From:	"Josh Berkus" <josh(at)agliodbs(dot)com>
To:	marc(at)oscar(dot)eng(dot)cv(dot)net (Marc Spitzer)
Cc:	pgsql-sql(at)postgresql(dot)org
Subject:	Re: how do I update or insert efficently in postgres
Date:	2001-11-13 19:42:54
Message-ID:	web-505220@davinci.ethosmedia.com
Views:	Raw Message \| Whole Thread \| Download mbox \| Resend email
Lists:	pgsql-sql

Maqrc,

> if row exists update some fields
> else insert all fields
>
> I have come across this befor and have used select to drive the
> choice, if I could get the row update else insert. The db I worked
> on
> had a few thousand rows so it was fast enough. This table will have
> around 1 million rows to start out with and I was wondering if there
> was any way to do this better. I am touching each row twice and
> would
> like to get that down to once if possable. If that is not possable
> would it be better to move the whole thing inside of 1 explicit
> transaction? Any other ideas I have missed?
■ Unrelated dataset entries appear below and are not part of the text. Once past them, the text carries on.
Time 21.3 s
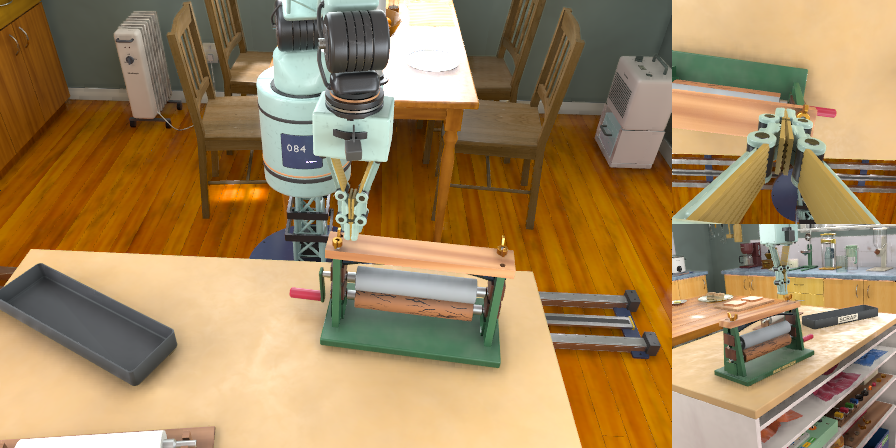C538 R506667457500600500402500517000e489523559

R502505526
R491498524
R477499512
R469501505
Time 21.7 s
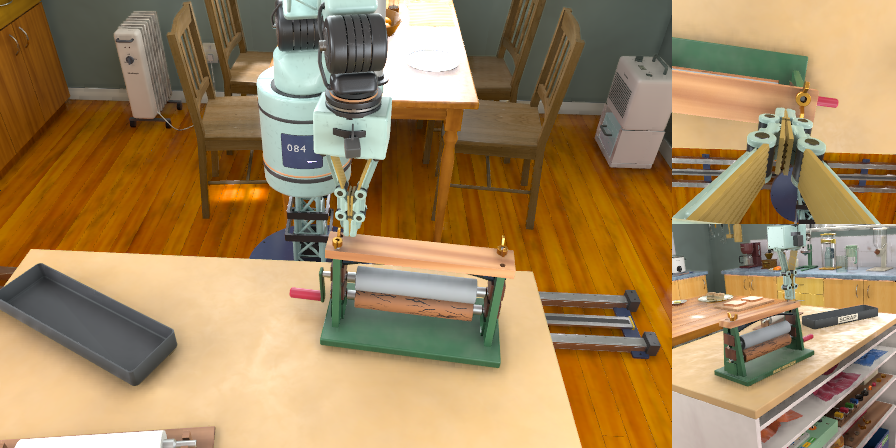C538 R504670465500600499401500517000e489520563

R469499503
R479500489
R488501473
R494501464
Not really. If you have to check for existance, that's going to be a
seperate query from the UPDATE/INSERT no matter how you cut it. MySQL's
REPLACE probably just hides this double-check from you. Using an
integer surrogate key which is indexed and VACUUMed regularly is about
all the performance increase you can get. Except maybe moving the table
and the WAL_FILES both to seperate disks.

If you have a significant budget for your project, there could be ways
around this ... you'd just have to hire yourself a PostgreSQL hacker.
They could theoretically write modifications to PostgreSQL that would do
the following:

Scan the index for a pointer to the existing record.
If a pointer is found, use it to do the update without a second index
scan.
If the pointer is not found, do an insert without a unique index check.
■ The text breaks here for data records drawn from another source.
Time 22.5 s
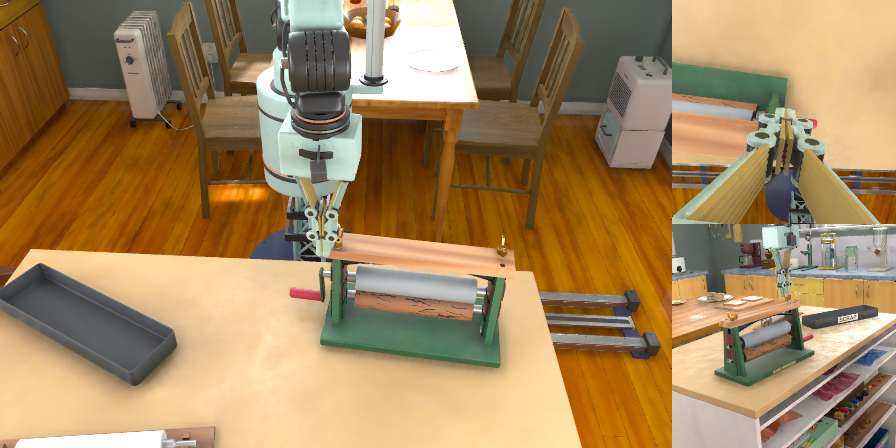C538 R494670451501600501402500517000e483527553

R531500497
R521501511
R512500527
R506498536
However, the above could be costly to implement and put you out of line
for further PostgreSQL upgrades. So throwing hardware at the problem is
probably a better idea.

-Josh

______AGLIO DATABASE SOLUTIONS___________________________
Josh Berkus
Complete information technology josh(at)agliodbs(dot)com
and data management solutions (415) 565-7293
for law firms, small businesses fax 621-2533
and non-profit organizations. San Francisco

From:	Tom Lane <tgl(at)sss(dot)pgh(dot)pa(dot)us>
To:	marc(at)oscar(dot)eng(dot)cv(dot)net (Marc Spitzer)
Cc:	pgsql-sql(at)postgresql(dot)org
Subject:	Re: how do I update or insert efficently in postgres
Date:	2001-11-13 21:04:44
Message-ID:	3557.1005685484@sss.pgh.pa.us
Views:	Raw Message \| Whole Thread \| Download mbox \| Resend email
Lists:	pgsql-sql

marc(at)oscar(dot)eng(dot)cv(dot)net (Marc Spitzer) writes:
> I need to do the follwoing logic for a db I am building:
> if row exists update some fields
> else insert all fields

> I have come across this befor and have used select to drive the
> choice, if I could get the row update else insert.
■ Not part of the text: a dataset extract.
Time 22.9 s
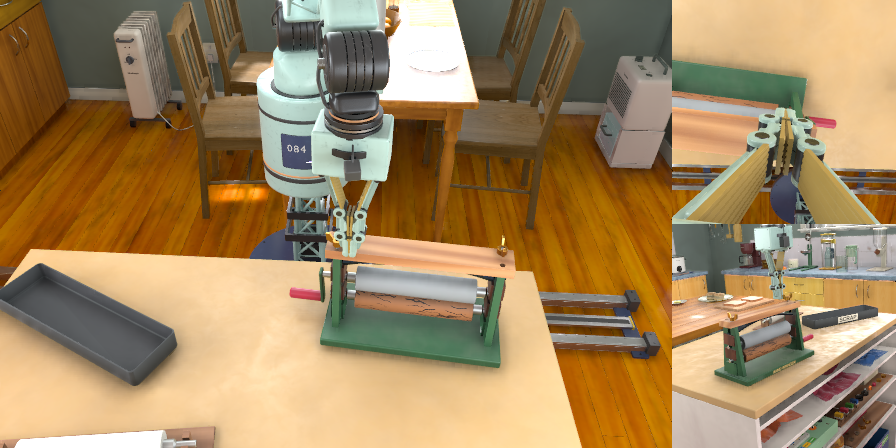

Which case do you think will be more common? If UPDATE is the more
common scenario then it's a win to do

UPDATE set modifiable-fields = whatever WHERE key = whatever
if (zero rows updated)
INSERT ...

Alternatively you can do

INSERT ...
if (fail due to duplicate key)
UPDATE ...

if you think INSERT is the more common case. (This all assumes you
have a unique key for the table, but if you don't, then what do you
mean by "the row already exists"?)

Neither of these are perfect, however. The former has a race condition
if two clients might try to insert the same key at about the same time.
You can improve it to

BEGIN;
UPDATE set modifiable-fields = whatever WHERE key = whatever
if (zero rows updated)
{
INSERT ...
if (fail due to duplicate key)
{
ABORT;
loop back to BEGIN;
}
}
COMMIT;

but this is kinda ugly. (Of course, if you could have two clients
independently inserting/updating the same row at the same time, you
have problems anyway: which one should win, and why? I think the
coding difficulty may tell you you have a design problem.)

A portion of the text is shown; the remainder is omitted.